The cult of the natural at its best asks of the medium of art also, as well as of the subject, that it wear a common aspect, untouched by artifice. Many of the new poets take as their ideal “the sequence of the spoken phrase”, with a special dislike of all “inversions”; the “language of common speech” will serve their purposes. Yet most of them are better poets than their theories would indicate, and their practise, like Wordsworth’s in a similar predicament, is perhaps sufficient guide to the kind of naturalness they are after. An Extempore Effusion upon the Death of James Hogg is the kind of naturalness Wordsworth fell into when he was off his guard. “Other poets”, says a more modern cultivator of naturalism, “will come and perchance perfect where these men have given the tools. Other writers, forgetting the stormy times in which this movement had its birth, will inherit in plenitude and calm that for which they have fought.” Most of us who are convinced that all speech is artful in so far as it is intelligible, can occasionally put up with a bit of fine writing like this, but we note in passing that “perchance” and “plenitude” are not the language of common speech today.
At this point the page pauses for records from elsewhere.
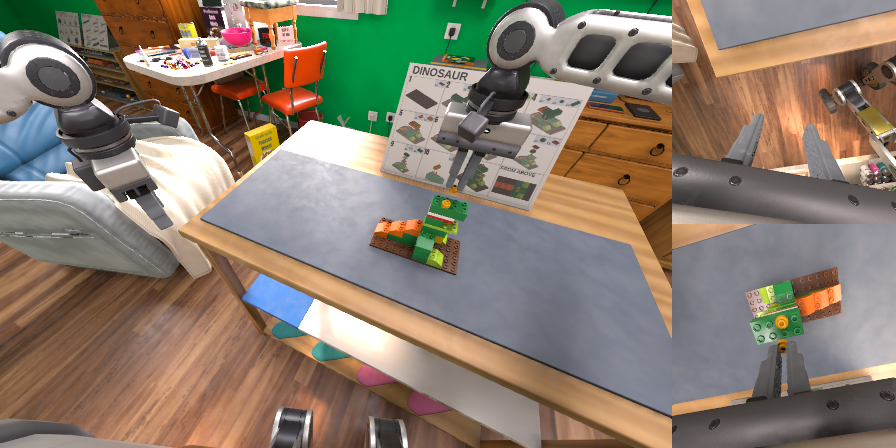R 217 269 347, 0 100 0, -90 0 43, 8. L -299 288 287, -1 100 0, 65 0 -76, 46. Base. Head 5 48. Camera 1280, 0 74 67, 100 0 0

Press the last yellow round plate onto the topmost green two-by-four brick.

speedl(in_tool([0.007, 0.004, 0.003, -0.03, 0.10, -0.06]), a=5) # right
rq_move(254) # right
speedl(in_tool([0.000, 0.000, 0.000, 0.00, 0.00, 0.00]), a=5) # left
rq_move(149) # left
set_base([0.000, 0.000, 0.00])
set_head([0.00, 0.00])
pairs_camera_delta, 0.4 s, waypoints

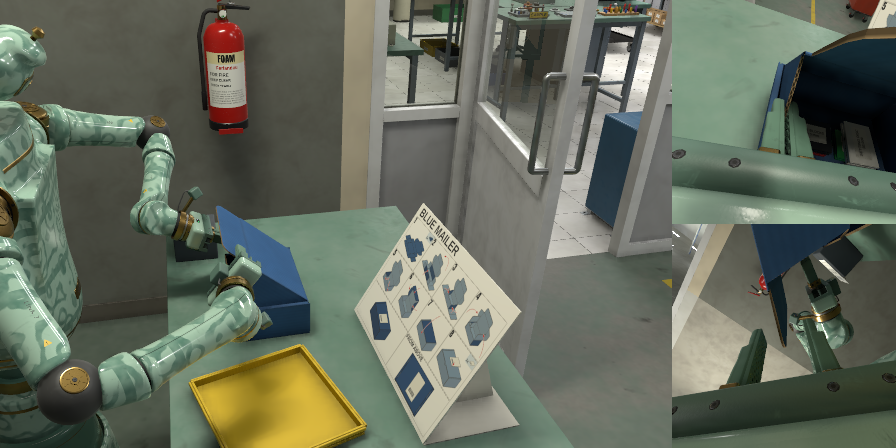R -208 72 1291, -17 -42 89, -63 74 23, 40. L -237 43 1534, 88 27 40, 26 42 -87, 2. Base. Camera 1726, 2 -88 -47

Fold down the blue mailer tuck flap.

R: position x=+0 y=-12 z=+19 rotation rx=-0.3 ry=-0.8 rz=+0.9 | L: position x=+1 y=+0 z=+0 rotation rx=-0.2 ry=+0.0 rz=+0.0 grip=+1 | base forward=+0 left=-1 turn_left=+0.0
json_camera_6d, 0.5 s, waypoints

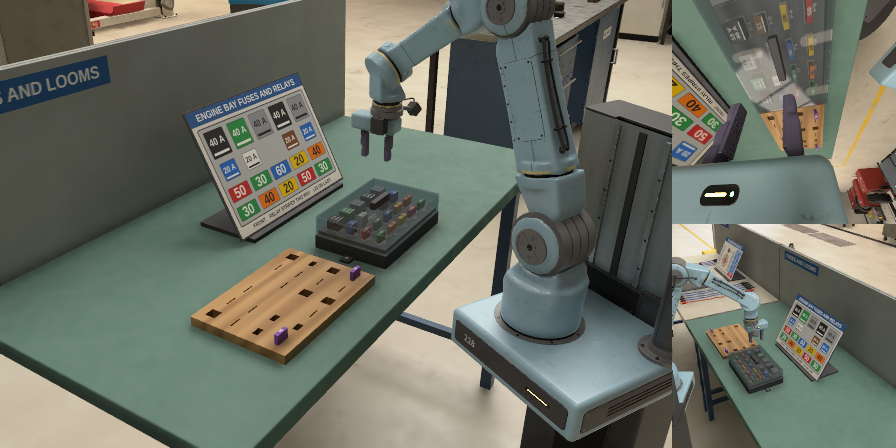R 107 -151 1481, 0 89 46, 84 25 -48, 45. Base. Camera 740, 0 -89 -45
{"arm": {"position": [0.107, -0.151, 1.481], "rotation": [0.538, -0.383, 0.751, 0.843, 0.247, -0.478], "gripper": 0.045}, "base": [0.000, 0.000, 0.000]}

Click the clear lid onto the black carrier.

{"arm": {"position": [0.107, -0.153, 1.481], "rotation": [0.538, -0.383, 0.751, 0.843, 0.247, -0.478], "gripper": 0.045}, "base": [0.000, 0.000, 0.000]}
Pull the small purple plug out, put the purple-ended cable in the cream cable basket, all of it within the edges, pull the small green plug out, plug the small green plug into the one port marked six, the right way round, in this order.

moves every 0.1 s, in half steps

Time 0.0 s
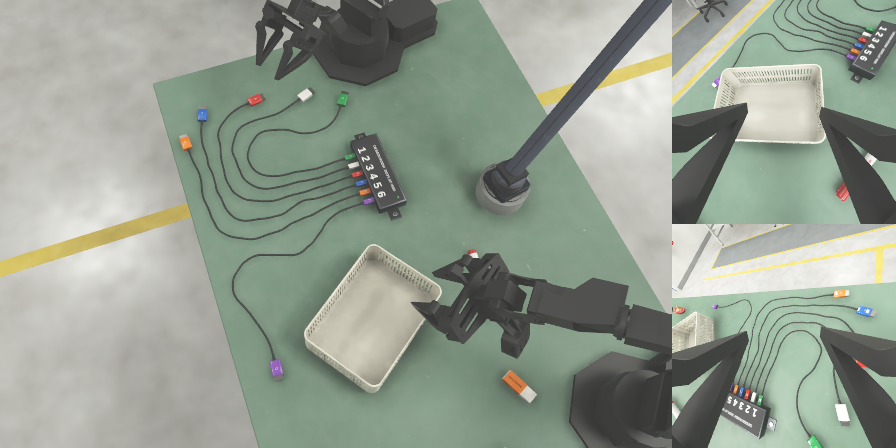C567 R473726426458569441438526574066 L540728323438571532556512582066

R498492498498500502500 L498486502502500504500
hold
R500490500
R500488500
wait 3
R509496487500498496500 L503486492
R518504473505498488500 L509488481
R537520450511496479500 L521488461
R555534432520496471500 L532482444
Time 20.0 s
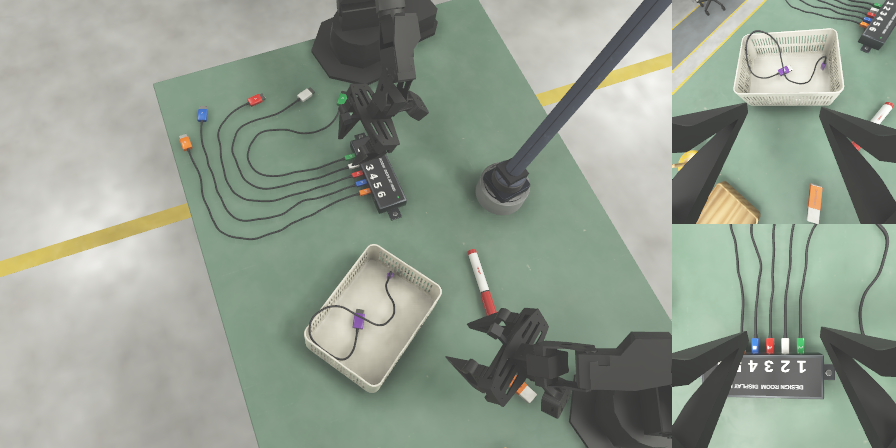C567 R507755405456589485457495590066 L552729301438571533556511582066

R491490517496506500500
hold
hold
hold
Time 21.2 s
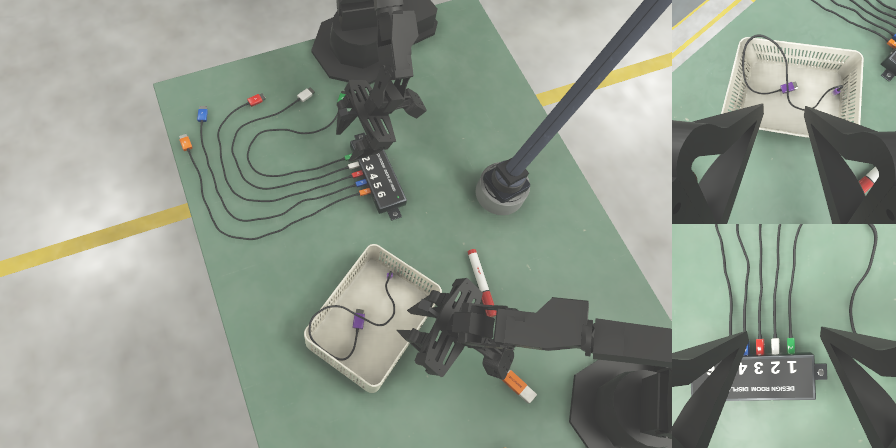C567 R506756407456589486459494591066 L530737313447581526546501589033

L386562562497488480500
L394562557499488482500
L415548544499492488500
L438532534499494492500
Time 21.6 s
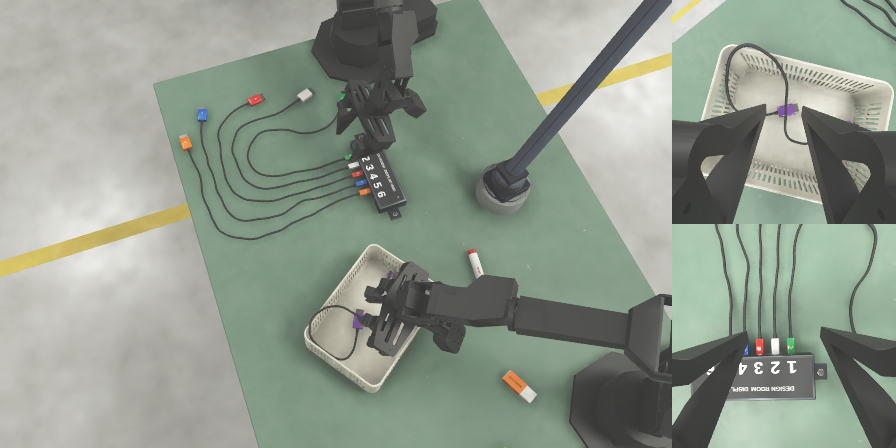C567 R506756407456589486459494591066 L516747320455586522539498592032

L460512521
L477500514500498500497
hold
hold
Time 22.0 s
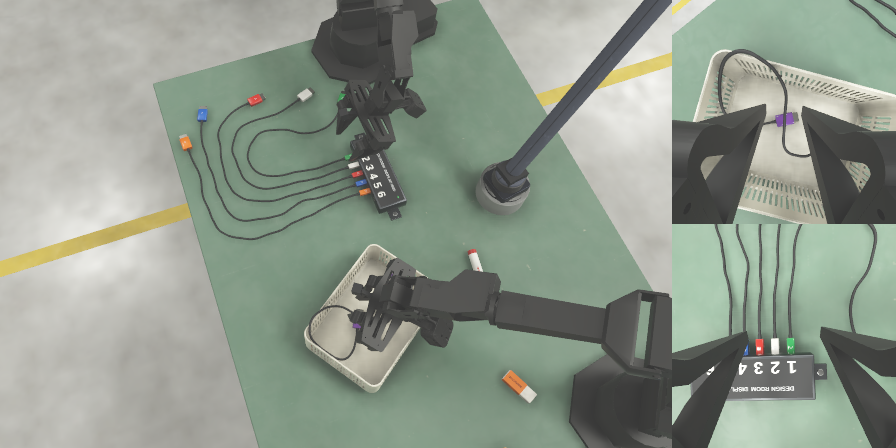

As for the fear of inversions and the sacredness of the natural word-order, it is enough for the moment to observe that no one order is natural for all peoples, nor for any one speech at all times; different word-orders express different states of emotion, even different ideas, and one is as natural as the other. “Tell me not in mournful numbers” or “Tell not me in mournful numbers”—which is the natural order? From another and contemporary New England poet, who sticks valiantly for the natural sequence of speech, we may examine a characteristic line, which has as high a percentage of nature in it as absence of art can insure—“I must pass that door to go to bed.” Would it be less natural to say, “To go to bed, I must pass that door”?